Sambia

Sambia (Russian: Земландский полуостров, Zemlandsky poluostrov, literally the Zemlandsky Peninsula) or Samland[1] () is a peninsula in the Kaliningrad Oblast of Russia, on the southeastern shore of the Baltic Sea. The Curonian Lagoon (to the north-east) and the Vistula Lagoon (on the southwest) demarcate the peninsula. Prior to 1945 it formed an important part of East Prussia.

Contents

Names

Sambia is named after the Sambians, an extinct tribe of Old Prussians. Samland is the name for peninsula in the Germanic languages. Polish and Latin speakers call the area Sambia, while the Lithuanian name is Semba.

History

Sambia was originally sparsely populated by the Sambians. The German Teutonic Knights conquered the region during the 13th century and the Bishopric of Samland became, along with Bishopric of Pomesania, Bishopric of Ermland, and Bishopric of Culm, one of the four dioceses of Prussia in 1243. Settlers from the Holy Roman Empire began colonizing the region, and the Sambian Prussians gradually became assimilated. The peninsula was the last area in which the Old Prussian language was spoken before becoming extinct at the beginning of the 18th century.

The peninsula became part of the Duchy of Prussia when Albert of Brandenburg-Ansbach, the 37th Grand Master, secularized the Monastic State of the Teutonic Knights in 1525. The Margraviate of Brandenburg inherited the duchy in 1618, and its Hohenzollern ruler proclaimed the Kingdom of Prussia in 1701. Sambia became part of the Province of East Prussia in 1773. (The Kingdom of Prussia completed the unification of Germany by setting up the German Empire in 1871.)

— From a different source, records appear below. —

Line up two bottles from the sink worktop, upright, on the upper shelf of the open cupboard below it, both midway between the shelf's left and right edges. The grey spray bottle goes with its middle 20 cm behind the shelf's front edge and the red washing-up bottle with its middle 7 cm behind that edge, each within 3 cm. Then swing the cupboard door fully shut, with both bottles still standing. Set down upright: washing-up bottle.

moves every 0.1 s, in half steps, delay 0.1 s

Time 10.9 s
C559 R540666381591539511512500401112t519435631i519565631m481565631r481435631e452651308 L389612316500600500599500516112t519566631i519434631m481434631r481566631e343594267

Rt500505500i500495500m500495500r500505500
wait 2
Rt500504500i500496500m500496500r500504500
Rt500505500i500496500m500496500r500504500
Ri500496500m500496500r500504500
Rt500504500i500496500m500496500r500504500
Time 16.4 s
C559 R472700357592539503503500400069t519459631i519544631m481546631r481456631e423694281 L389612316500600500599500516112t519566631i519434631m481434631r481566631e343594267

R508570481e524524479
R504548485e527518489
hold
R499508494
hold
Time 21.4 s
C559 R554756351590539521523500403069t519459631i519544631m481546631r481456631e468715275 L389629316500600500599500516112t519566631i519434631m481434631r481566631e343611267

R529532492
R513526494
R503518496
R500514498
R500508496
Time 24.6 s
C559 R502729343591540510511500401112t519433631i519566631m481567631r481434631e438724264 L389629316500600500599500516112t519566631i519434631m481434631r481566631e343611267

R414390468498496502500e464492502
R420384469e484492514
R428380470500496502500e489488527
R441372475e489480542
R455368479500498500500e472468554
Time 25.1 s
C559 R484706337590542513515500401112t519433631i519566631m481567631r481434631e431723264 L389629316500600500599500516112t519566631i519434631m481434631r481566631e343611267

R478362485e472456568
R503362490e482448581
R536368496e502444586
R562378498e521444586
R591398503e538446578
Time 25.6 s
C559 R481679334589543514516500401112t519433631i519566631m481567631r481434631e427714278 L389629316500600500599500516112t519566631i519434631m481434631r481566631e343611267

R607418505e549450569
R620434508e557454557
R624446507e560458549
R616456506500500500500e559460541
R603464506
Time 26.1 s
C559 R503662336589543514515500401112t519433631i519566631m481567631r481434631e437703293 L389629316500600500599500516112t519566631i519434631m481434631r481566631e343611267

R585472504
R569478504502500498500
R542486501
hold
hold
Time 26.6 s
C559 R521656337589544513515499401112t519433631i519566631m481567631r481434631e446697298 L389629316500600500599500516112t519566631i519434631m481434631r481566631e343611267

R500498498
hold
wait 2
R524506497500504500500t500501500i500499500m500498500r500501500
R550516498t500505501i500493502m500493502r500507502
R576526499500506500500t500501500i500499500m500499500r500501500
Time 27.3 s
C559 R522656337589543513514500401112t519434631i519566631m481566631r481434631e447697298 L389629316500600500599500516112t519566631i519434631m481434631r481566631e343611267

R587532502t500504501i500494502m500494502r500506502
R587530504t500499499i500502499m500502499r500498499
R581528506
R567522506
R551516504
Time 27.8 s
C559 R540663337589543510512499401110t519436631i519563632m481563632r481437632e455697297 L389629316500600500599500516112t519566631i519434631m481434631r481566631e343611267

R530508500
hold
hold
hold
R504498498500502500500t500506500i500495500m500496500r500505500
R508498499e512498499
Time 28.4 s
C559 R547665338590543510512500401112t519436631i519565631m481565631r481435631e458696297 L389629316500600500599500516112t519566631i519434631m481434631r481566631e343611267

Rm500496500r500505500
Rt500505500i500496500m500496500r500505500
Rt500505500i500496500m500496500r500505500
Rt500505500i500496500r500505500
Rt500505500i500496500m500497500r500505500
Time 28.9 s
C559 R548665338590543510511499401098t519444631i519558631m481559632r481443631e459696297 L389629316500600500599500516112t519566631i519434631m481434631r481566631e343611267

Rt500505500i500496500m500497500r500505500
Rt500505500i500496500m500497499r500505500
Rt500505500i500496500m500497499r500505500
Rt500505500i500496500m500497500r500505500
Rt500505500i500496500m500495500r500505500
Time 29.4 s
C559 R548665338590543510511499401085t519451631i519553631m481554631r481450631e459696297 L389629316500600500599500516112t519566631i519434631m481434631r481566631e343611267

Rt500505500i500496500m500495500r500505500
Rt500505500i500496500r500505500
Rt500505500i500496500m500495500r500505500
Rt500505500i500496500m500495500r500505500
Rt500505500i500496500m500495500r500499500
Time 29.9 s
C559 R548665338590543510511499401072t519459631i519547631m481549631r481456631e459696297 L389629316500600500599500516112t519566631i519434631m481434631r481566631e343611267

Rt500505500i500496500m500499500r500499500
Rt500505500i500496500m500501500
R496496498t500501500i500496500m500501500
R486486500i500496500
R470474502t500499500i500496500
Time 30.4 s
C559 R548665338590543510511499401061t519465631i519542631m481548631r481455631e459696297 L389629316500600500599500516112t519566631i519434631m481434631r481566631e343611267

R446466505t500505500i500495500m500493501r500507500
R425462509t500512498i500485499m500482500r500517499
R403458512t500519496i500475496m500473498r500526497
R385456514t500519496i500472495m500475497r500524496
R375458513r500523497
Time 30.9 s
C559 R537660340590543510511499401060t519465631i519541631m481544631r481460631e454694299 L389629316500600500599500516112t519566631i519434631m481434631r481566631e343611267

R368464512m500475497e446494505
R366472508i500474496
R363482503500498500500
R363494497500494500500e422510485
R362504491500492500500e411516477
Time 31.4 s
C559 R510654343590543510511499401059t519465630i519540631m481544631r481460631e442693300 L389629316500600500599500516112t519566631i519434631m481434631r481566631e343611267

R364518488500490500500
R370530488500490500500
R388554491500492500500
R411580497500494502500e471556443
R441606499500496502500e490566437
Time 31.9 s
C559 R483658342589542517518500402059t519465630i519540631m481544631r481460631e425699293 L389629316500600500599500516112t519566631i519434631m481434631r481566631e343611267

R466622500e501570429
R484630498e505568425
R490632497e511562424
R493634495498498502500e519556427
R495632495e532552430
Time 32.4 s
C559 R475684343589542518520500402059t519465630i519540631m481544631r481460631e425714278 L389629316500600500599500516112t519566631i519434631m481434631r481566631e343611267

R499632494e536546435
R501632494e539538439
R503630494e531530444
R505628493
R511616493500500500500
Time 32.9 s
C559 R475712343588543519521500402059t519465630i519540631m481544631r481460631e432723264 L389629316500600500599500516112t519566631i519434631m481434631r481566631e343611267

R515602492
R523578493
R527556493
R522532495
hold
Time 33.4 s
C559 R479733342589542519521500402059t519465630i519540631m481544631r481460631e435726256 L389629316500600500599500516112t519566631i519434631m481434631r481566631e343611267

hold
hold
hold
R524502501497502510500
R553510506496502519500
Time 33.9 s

After World War I Sambia formed part of the East Prussian exclave of Weimar Germany. In 1945 after World War II, Poland and the Soviet Union partitioned East Prussia between themselves. Sambia became part of the Soviet Kaliningrad Oblast, named after the nearby city of Kaliningrad (historically German: Königsberg or Polish: Królewiec), and the new authorities expelled its German inhabitants.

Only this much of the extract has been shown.